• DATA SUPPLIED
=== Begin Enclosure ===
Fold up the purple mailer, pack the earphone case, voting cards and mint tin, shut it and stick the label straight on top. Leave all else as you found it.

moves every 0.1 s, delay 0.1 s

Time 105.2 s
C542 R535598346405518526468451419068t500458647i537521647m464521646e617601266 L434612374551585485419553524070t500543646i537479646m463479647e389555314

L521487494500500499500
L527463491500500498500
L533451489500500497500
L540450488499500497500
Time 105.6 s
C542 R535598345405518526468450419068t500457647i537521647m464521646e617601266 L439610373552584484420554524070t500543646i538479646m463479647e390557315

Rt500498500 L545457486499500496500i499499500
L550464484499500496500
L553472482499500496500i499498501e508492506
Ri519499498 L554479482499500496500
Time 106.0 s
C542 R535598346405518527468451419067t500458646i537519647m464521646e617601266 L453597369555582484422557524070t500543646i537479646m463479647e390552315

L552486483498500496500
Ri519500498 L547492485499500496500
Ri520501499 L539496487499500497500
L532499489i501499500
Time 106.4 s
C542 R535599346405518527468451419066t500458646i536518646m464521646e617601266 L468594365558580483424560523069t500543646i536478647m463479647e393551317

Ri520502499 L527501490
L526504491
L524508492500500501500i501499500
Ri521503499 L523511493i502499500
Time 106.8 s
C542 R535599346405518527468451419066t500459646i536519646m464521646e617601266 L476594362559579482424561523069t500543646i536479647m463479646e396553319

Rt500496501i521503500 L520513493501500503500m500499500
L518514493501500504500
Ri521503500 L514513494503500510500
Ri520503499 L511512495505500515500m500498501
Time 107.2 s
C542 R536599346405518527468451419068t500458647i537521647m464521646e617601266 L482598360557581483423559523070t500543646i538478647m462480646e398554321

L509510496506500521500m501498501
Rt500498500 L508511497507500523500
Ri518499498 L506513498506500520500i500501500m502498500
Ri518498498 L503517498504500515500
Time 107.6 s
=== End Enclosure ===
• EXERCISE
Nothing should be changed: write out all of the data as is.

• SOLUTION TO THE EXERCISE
Fold up the purple mailer, pack the earphone case, voting cards and mint tin, shut it and stick the label straight on top. Leave all else as you found it.

moves every 0.1 s, delay 0.1 s

Time 105.2 s
C542 R535598346405518526468451419068t500458647i537521647m464521646e617601266 L434612374551585485419553524070t500543646i537479646m463479647e389555314

L521487494500500499500
L527463491500500498500
L533451489500500497500
L540450488499500497500
Time 105.6 s
C542 R535598345405518526468450419068t500457647i537521647m464521646e617601266 L439610373552584484420554524070t500543646i538479646m463479647e390557315

Rt500498500 L545457486499500496500i499499500
L550464484499500496500
L553472482499500496500i499498501e508492506
Ri519499498 L554479482499500496500
Time 106.0 s
C542 R535598346405518527468451419067t500458646i537519647m464521646e617601266 L453597369555582484422557524070t500543646i537479646m463479647e390552315

L552486483498500496500
Ri519500498 L547492485499500496500
Ri520501499 L539496487499500497500
L532499489i501499500
Time 106.4 s
C542 R535599346405518527468451419066t500458646i536518646m464521646e617601266 L468594365558580483424560523069t500543646i536478647m463479647e393551317

Ri520502499 L527501490
L526504491
L524508492500500501500i501499500
Ri521503499 L523511493i502499500
Time 106.8 s
C542 R535599346405518527468451419066t500459646i536519646m464521646e617601266 L476594362559579482424561523069t500543646i536479647m463479646e396553319

Rt500496501i521503500 L520513493501500503500m500499500
L518514493501500504500
Ri521503500 L514513494503500510500
Ri520503499 L511512495505500515500m500498501
Time 107.2 s
C542 R536599346405518527468451419068t500458647i537521647m464521646e617601266 L482598360557581483423559523070t500543646i538478647m462480646e398554321

L509510496506500521500m501498501
Rt500498500 L508511497507500523500
Ri518499498 L506513498506500520500i500501500m502498500
Ri518498498 L503517498504500515500
Time 107.6 s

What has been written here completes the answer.